Right now it's a high-stakes legal standoff such that a lame-duck Bank of Canada governor has rode in on his horse hoping to wrestle the Canadian banks to the ground. Oddly silent is OSFI, the regulator for Canadian banks, and the federal government. If this is such a systemic Canadian problem, why aren't they reading the Canadian banks the riot act?

Because it's not systemic. See, the bank-owned tranche of ABCP, which accounts for about two-thirds of the market, continues to function, albeit it's needed help along the way -- help the main Canadian banks have given each other.

What's really going on here is an apportioning of the risk. To suggest that the Canadian banks take on billions of dollars in possible risk is ludicrous, and to send them a bare-bones term sheet with a 24-hour turnaround is no way to treat banks that you need to be your saviour. What did Crawford expect? To be met with open arms? Imagine the howls of outrage were the tables turned and Canadian banks made such a demand. There would be Parliamentary hearings in a nanosecond.

Moreover, what does OSFI think of a deal where Canadian banks participate in a large credit facility without having access to information to complete the due diligence necessary to assess the soundness of the plan?

Why won't the Crawford committee share vital agreements involving the liquidity backstopping and financial information with the banks? What are the foreign banks so fearful of disclosing?

The Canadian banks' legal exposure to lawsuits should this restructuring hit the skids, which is where it is headed, is likely far less than they're being asked to ante up, certainly for TD Bank, whose hands are clean on this. They didn't manufacture or sell third-party paper. Why should their TD shareholders be put to the risk of a restructuring that may or may not work?

Those close to negotiations say Crawford's committee is sending mixed messages. On one hand they're touting viable commercial paper, on the other, they're offering legal releases. Which is it? Are you flogging protection from bad paper and lawsuits or selling commercially sound paper?

What works in the Canadian banks favor at the moment is that when this blows up, the bulk of lawsuits will be negligent misrepresentation claims. Those are tough to prove. You must have a misstatement or omission of a material fact that the buyer then relies on to make their investment decision. That will make it hard to bring class actions, because each party's facts will be different.

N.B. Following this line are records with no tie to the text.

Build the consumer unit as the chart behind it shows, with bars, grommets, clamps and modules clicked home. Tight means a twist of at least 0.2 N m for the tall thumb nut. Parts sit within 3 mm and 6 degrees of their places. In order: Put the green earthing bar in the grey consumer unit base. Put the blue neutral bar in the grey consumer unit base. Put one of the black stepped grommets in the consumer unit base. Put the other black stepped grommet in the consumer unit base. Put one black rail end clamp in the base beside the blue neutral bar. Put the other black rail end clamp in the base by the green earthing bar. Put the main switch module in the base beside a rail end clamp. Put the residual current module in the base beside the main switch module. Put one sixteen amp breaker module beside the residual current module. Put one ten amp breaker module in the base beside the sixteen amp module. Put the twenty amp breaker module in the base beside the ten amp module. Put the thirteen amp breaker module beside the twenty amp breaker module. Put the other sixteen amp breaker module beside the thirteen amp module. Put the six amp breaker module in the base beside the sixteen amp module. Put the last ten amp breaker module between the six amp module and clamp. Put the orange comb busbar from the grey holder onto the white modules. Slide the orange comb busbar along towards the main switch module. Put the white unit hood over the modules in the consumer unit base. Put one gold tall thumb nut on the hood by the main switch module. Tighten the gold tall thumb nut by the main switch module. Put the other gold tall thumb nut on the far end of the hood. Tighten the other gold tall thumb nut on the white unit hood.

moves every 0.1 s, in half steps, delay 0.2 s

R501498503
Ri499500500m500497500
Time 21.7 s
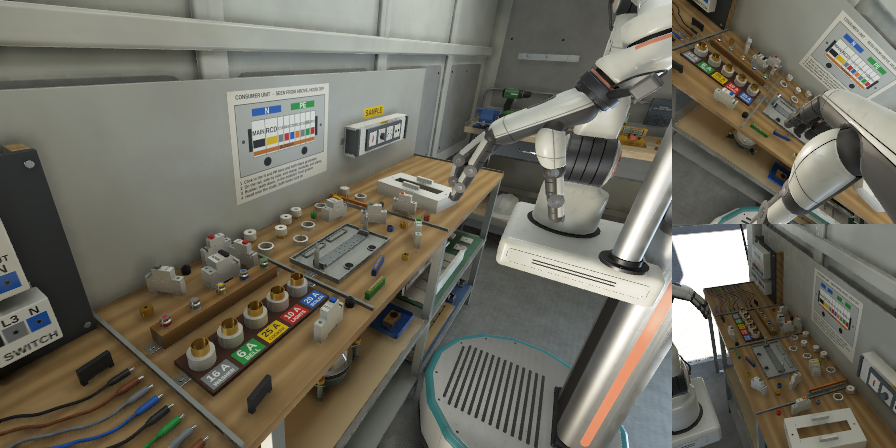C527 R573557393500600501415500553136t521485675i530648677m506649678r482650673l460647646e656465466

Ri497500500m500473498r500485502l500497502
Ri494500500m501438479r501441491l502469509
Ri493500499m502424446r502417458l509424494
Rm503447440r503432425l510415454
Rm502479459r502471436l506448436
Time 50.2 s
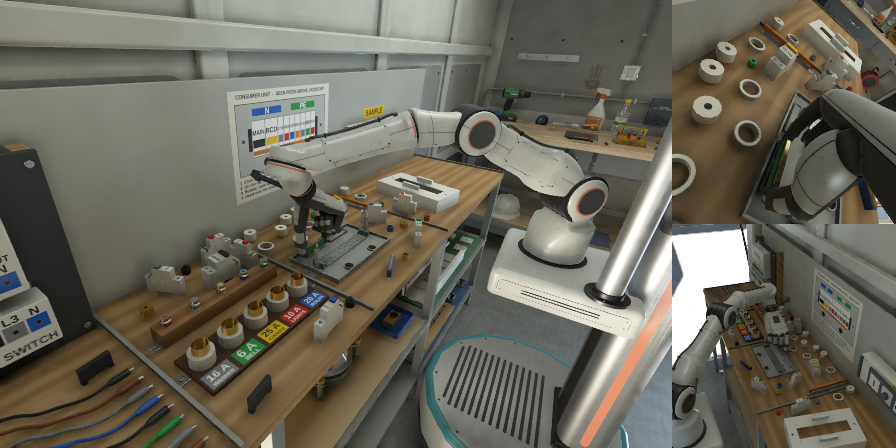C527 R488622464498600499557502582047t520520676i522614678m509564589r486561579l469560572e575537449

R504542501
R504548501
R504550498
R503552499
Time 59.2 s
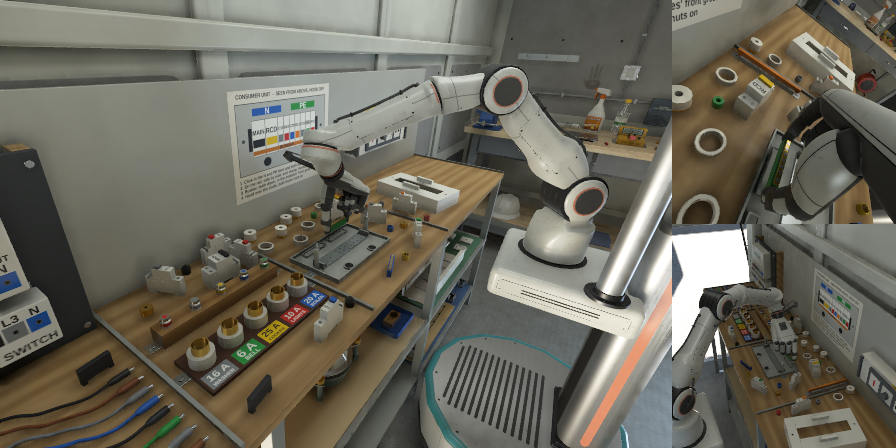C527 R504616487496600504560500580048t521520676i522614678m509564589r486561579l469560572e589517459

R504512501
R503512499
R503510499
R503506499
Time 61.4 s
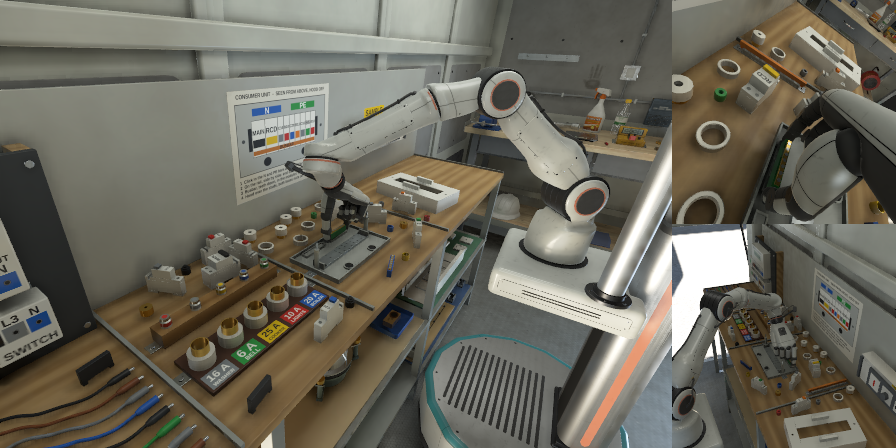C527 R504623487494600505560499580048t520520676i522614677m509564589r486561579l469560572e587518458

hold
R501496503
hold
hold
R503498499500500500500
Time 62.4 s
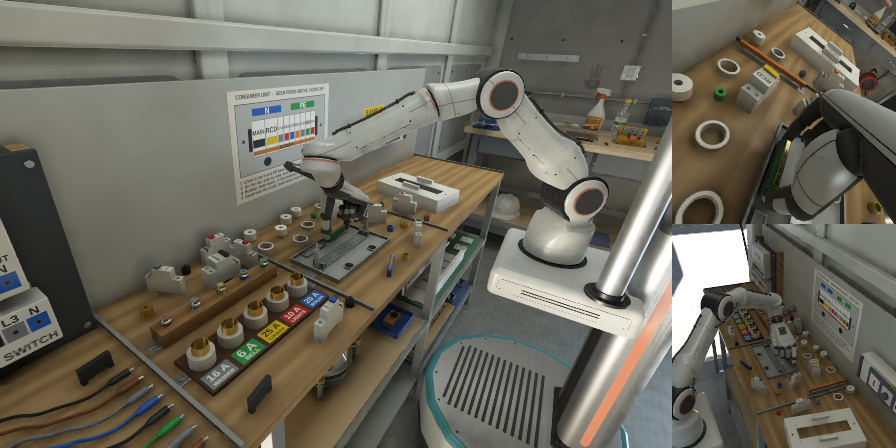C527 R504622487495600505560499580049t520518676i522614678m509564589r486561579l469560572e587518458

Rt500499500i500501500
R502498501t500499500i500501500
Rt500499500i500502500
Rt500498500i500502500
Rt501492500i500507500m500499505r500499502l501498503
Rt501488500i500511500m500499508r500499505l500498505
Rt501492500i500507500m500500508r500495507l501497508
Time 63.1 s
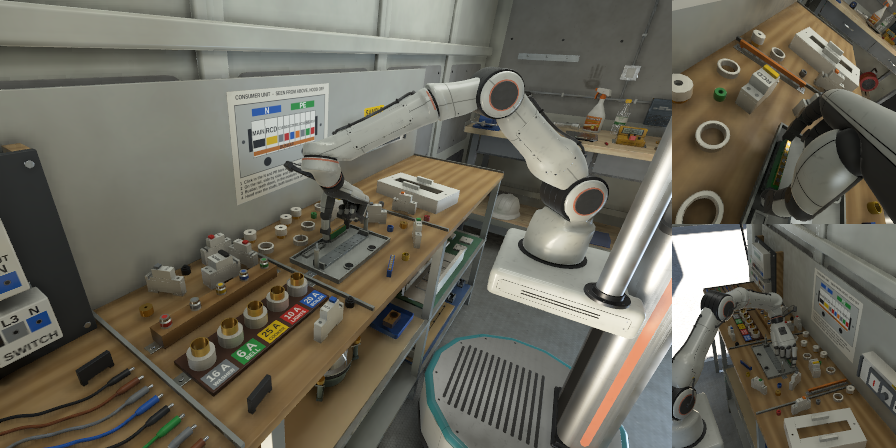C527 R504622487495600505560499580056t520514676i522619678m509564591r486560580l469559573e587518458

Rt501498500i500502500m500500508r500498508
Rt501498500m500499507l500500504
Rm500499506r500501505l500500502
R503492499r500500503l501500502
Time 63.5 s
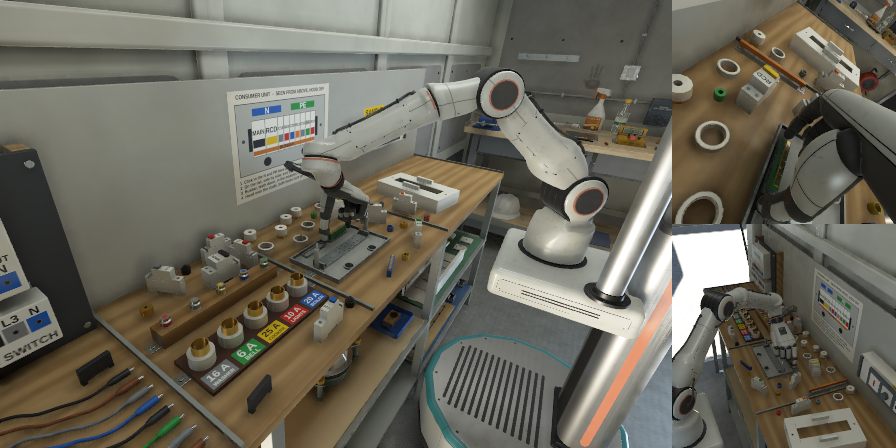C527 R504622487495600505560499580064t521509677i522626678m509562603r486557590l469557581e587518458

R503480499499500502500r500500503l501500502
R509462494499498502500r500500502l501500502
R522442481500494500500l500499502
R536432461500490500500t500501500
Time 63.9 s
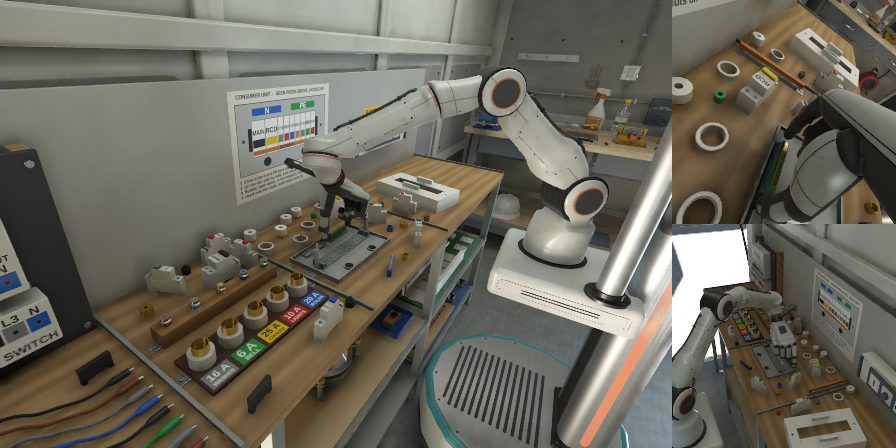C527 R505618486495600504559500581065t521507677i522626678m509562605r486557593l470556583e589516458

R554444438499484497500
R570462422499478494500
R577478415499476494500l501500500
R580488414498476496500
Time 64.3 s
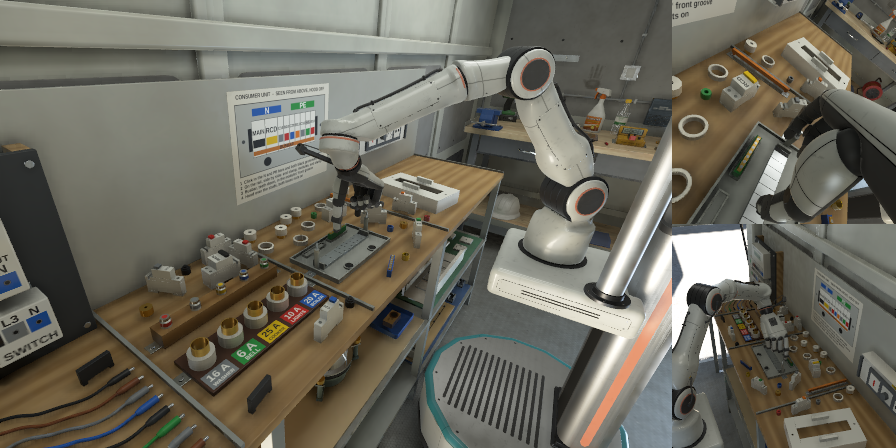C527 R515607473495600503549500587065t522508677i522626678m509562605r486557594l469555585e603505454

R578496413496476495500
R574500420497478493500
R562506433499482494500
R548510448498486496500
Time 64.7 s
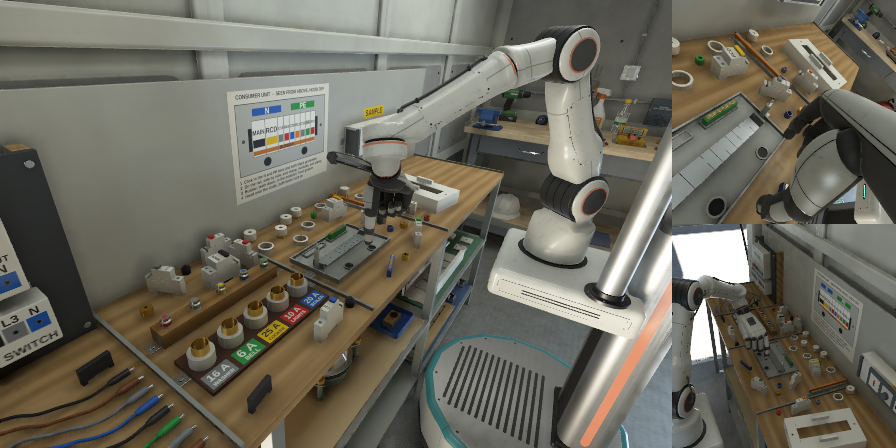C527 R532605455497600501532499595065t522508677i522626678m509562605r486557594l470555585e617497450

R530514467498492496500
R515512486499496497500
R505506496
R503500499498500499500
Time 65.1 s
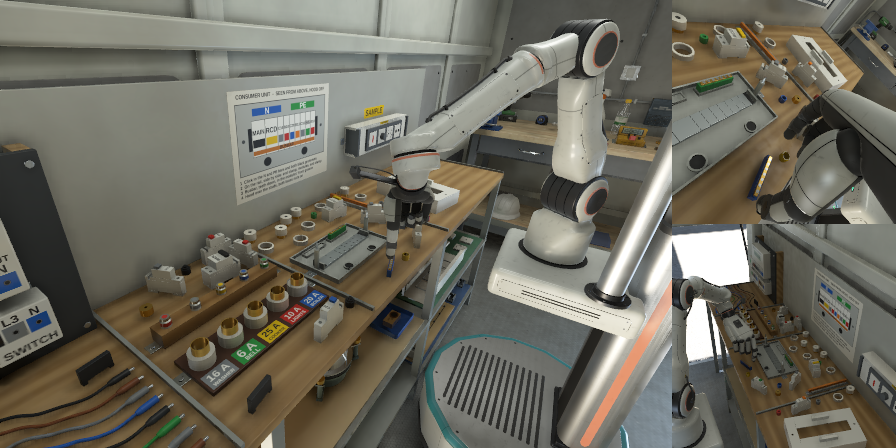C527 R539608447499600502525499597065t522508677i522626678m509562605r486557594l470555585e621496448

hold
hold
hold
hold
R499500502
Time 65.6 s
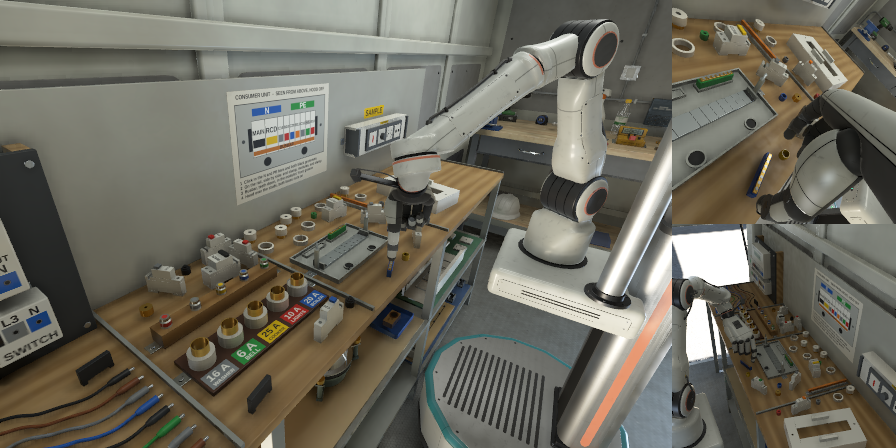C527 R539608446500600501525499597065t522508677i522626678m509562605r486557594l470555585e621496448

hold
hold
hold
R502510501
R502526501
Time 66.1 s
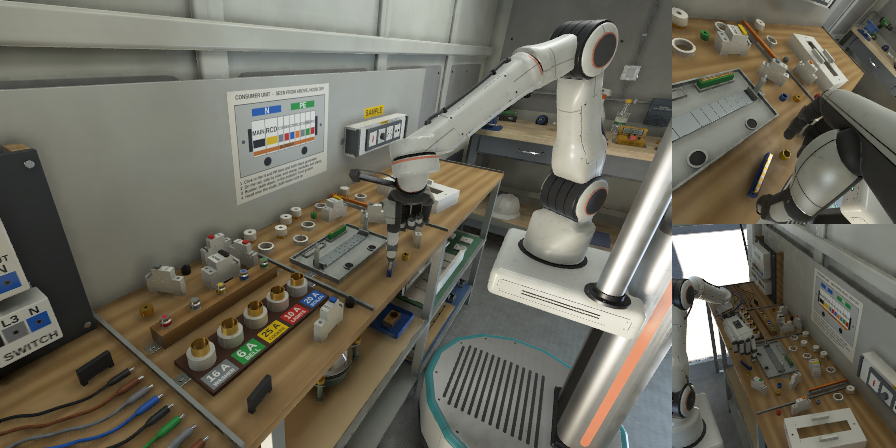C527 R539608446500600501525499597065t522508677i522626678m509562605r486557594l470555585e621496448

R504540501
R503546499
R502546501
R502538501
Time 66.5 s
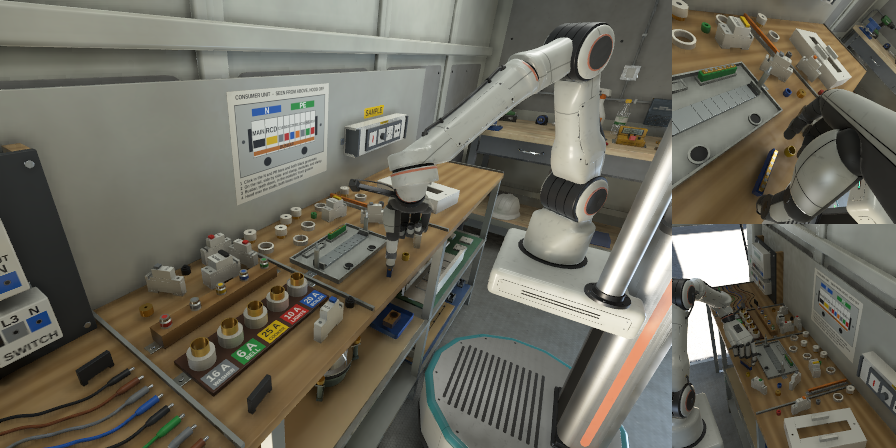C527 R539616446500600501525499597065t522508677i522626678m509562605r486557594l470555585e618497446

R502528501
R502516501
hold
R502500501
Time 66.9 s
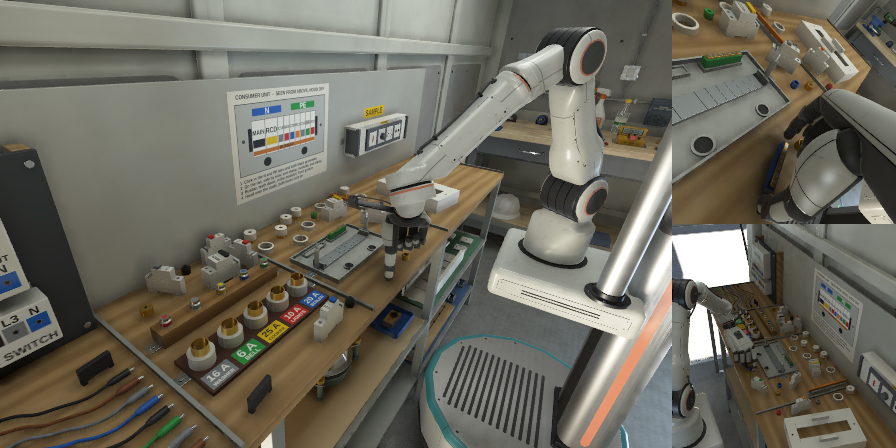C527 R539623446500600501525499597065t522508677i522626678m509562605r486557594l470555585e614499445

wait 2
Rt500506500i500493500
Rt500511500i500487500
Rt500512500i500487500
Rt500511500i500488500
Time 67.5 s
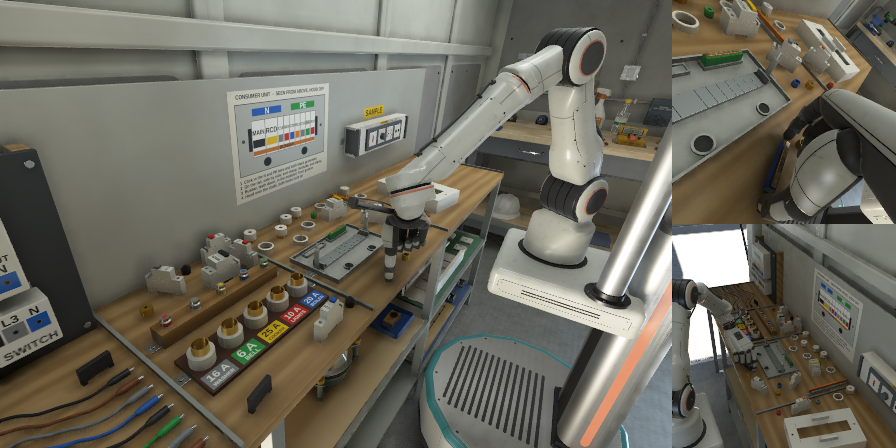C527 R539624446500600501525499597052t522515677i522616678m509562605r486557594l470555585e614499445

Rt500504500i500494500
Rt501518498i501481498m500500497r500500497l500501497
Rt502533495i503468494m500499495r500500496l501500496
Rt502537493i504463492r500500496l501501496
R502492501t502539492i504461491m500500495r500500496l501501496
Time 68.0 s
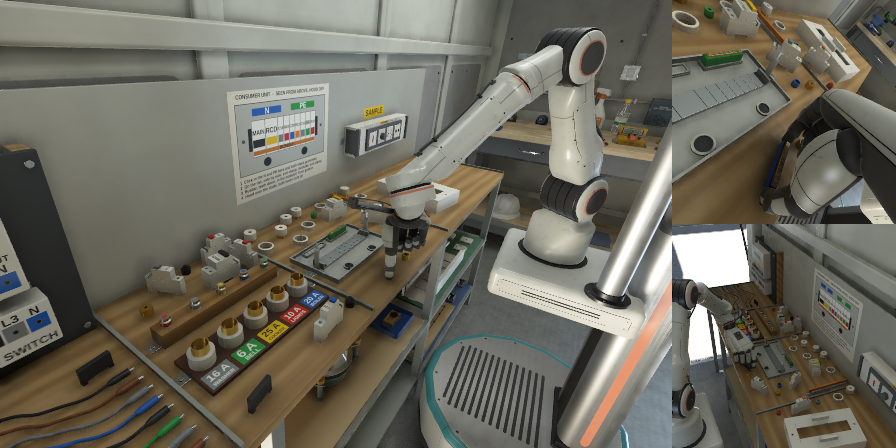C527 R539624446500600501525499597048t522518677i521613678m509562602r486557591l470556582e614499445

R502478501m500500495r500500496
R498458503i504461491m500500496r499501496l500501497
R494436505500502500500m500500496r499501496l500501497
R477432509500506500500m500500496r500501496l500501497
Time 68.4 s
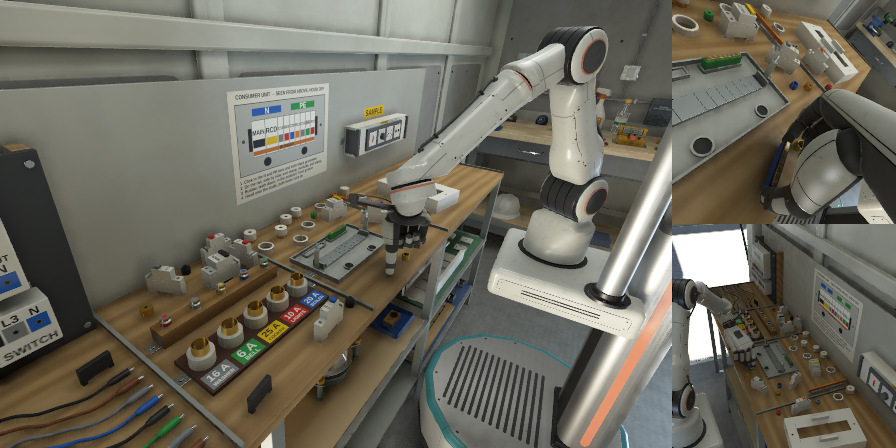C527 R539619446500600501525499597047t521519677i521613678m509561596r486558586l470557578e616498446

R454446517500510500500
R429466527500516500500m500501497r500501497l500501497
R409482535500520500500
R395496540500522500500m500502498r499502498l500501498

One bank lawyer who has listened to some of the taped calls between brokers and buyers of third-party ABCP says that there's no advice given on the sales calls, largely because the advisors selling the product don't have enough information to differentiate one conduit from another. It's usually a simple request by a sophisticated buyer to acquire term paper with a certain rating. That's it.

The Canadian banks seem to agree that there's a role for them to play, but not under the current scenario. That begs the question, has the Crawford workout group got another plan or the credibility at this stage to pull off a restructuring? Or is it time to send in the litigation team, blow this mess up and kick it to the courts to sort out?